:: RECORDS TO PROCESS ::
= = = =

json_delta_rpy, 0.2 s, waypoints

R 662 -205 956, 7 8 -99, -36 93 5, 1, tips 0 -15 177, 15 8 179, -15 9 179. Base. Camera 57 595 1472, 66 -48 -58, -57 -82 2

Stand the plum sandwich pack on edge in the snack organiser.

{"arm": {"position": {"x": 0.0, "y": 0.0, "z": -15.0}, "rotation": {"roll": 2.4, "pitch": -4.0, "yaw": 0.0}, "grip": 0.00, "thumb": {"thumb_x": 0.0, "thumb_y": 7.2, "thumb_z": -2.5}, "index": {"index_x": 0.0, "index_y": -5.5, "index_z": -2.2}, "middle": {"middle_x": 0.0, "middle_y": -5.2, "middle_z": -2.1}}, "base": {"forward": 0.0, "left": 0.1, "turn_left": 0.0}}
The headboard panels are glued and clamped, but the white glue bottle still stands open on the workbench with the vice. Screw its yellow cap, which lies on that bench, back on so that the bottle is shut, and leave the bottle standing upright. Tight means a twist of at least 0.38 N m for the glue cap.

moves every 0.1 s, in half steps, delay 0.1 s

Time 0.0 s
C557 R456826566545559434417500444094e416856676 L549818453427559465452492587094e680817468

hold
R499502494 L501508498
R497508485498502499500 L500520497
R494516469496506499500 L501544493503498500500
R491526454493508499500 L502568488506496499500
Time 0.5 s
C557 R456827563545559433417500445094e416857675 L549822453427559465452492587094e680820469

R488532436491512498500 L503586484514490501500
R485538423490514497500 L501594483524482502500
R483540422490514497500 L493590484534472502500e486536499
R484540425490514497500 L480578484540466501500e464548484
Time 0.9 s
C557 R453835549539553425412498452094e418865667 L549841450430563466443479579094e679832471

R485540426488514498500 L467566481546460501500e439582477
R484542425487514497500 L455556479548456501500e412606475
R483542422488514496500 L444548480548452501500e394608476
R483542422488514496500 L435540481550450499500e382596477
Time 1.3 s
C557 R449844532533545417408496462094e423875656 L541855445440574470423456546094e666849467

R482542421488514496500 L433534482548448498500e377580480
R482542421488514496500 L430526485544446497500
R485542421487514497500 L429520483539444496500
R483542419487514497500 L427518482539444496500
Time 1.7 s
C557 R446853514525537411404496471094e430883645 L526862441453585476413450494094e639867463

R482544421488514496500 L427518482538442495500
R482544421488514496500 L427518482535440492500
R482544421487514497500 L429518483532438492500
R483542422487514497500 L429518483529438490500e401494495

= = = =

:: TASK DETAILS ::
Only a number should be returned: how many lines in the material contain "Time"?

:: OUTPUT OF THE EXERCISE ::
5